Jake laughs loud enough for you to jerk your ear away from the speaker. “I’ll surprise him with the good news in the morning,” he says.
There’s a handful of things you could say in response. Cute things. Witty things. Sassy things, like requesting pictures of said kick in the ass as proof. But you don’t say those things. While you’d love to continue on the lighter path of conversation, you have more questions.
“Why didn’t you let me respond?” you ask. 
It’s amazing that you can’t see him yet you can feel his shift in attitude. As if in slow motion, you picture each phase of the bright smile disintegrating off his face.
Jake clears his throat. “You want the selfish or the less selfish reason first?”
“In that order is fine.”
“Ok. Selfishly, I didn’t want to hear you say you don’t love me,” he says. “But that wasn’t my first thought. My first thought was that I just needed you to know. I didn’t care if you loved me too, I cared that you knew you were loved. 
“It was after it was out of my mouth that I realized you might feel pressured to give me a response, which I also didn’t want for you. Then the selfish part came into play because what if you responded with anything other than that you love me too? Would it have made me stop loving you? No. But it would’ve hurt…badly.”
“You honestly think that I don’t?”
“I don’t know, beautiful.”
You can see his weak smile again, and you can picture how this conversation would go if he were in front of you rather than a thousand miles away. With that smile, he’d hold your hand and brush your hair behind your ear. He’d smooth your tears back into your cheeks with his thumb because he’d hate that they’re there before he pulls you into him to kiss you. 
“You’ve been through so much,” he says. “I don’t expect you to be in love with me, but that doesn’t mean it wouldn't hurt to hear you confirm it.”
You cry a little harder for the tears that shouldn’t be shedding; for the uncertainty he’s been feeling; for the questions you’ve been asking yourself over the last couple of months. All unnecessary. All of which could’ve been solved had he given you a chance to respond or called you at his first opportunity. 

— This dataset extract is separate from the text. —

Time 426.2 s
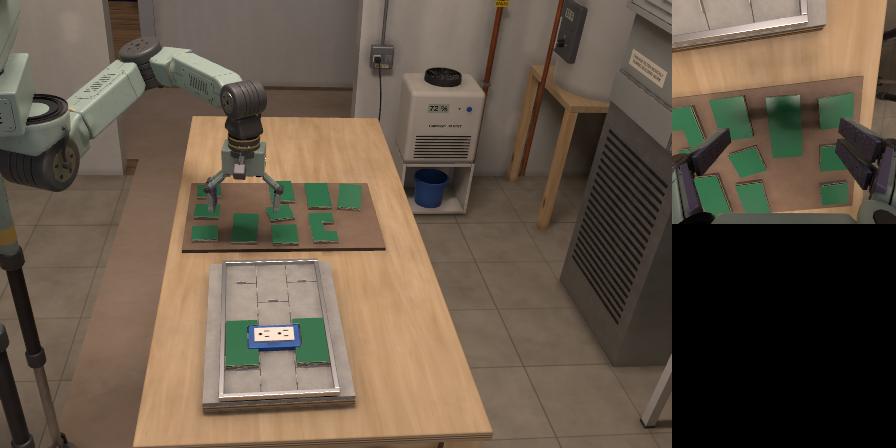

You empathize with why he didn’t. Jake may be a man who doesn’t throw the ‘love’ word around often, but you’re a woman who has refused to throw it out at all. You protect yourself that way. You maintain some semblance of power by never speaking it aloud to someone who would not reciprocate. You understand what it means to tell someone you love them when you’ve lost those you love, and you’ve refused to do it for that purpose. It’s a risk of facing more loss.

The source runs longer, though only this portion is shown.